Für Joanna und Carl als Paar bedeutet dies, dass Carl beim Sex "umschalten" muss von einem Bedürfnis nach der Mutter zu einem Verlangen nach der Frau. Das heißt er muss lernen, die mütterliche Berührung von der sexuellen Reaktion der Frau zu differenzieren: "Dann kann sich Joanna begehrt statt gebraucht fühlen und sie können den ersten Schritt tun heraus aus ihrem erotischen Hinterhalt." Dabei gehe es - so Esther Perel - keineswegs darum, Bedürftigkeit oder Abhängigkeit auszuschließen: "Carl und Joanna sind in so vielem voneinander abhängig. Ihre Beziehung bietet ihnen Erdung und Verankerung, ein Gefühl von Zugehörigkeit und Kontinuität."
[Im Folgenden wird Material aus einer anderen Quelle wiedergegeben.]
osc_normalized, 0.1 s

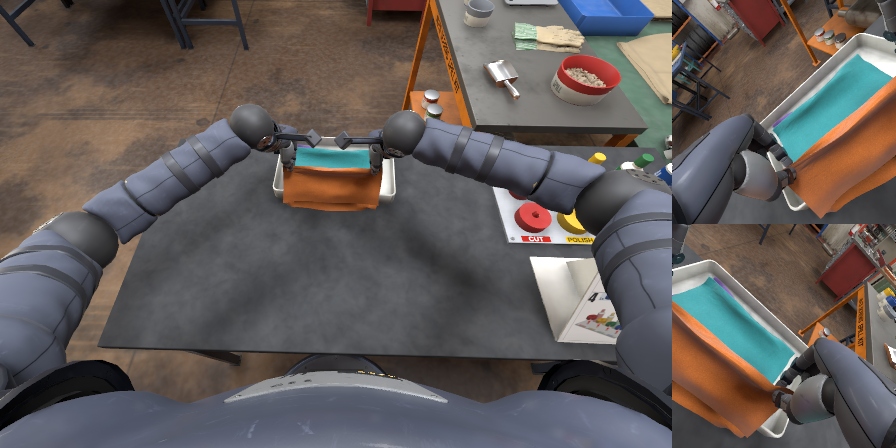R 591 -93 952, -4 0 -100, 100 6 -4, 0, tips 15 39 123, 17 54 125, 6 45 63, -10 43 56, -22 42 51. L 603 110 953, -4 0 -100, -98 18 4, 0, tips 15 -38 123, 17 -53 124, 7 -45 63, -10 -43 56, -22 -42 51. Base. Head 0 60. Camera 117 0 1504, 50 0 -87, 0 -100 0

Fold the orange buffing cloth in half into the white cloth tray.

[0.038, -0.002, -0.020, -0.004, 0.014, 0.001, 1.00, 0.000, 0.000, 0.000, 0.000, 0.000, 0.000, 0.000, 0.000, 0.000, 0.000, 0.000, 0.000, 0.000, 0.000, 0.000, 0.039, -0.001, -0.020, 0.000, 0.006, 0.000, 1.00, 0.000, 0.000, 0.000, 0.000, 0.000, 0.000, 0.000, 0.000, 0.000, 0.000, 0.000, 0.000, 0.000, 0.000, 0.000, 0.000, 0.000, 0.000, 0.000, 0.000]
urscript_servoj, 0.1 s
So schließt sich der Kreislauf, und aus dem gegenseitigen Geben und Nehmen, das die Ehe von Joanna und Carl nun schon über 26 Jahre ausgesprochen belastbar gemacht hat, gibt es einen Weg, in der sich die im sexuellen Bereich vorherrschende Konfusion zwischen Bedürftigkeit und Begehren zu einem "erotischen Todesurteil" auflöst. Esther Perel schließt ihren Bericht mit der Schilderung von einigen "Mini-Druchbrüchen" ab, bei denen Carl Kontakt mit seinem männlichen Begehren herstellt und Joanna den eigenen Bedürfnissen Vorrang einräumen konnte: "Carl fühlte sich zuständig, er 'wusste', dass er Joanna begehrte, und es entstand wieder ein erfülltes Liebesleben. Eines Tages kam er mit Nagellack nach Hause, um Joanna die Fußnägel zu lackieren. Die Farbe des Nagellacks war dunkel, keine 'Mami-Farbe'. An einem anderen Tag brachte er ein seidenes Halstuch mit, um der Sanftheit etwas Textur hinzuzufügen und ihr die Augen zu verbinden. Eines Abends, als sie seine Avancen zurückwies, nahm er den Schal unds masturbierte vor ihr... Seine Vorstellungskraft fließt, und Spiel ist an die Stelle von Scham getreten."
Schlussresümee: "Wenn Therapeuten zugehört und die Feinheiten der erotischen Imagination sondiert haben, können sie die Scharfsinnigkeit der Fantasie enthüllen - ihre Kraft, ihre raffinierte Funktionsfähigkeit, ihre heilenden Qualitäten und ihre psychologische Meisterleistung. Unsere Fantasien verbinden die Einzigartigkeit unserer persönlichen Geschichte mit dem weit gespannten Bogen der kollektiven Bilderwelt - die Anreize mit den Verboten, die Ideale mit der Repression, was uns gesagt wird, das sexy sei, mit dem, was verboten ist. Sie überbrücken die Kluft zwischen dem Möglichen und dem Erlaubten.
Fantasie ist die Alchemie, die den ungeordneten Mischmasch aus psychischen Ingredienzien in reines Gold erotischer Erregung verwandelt - ein wirksames Gegengift gegen das Untergehen der Libido in der Beziehung."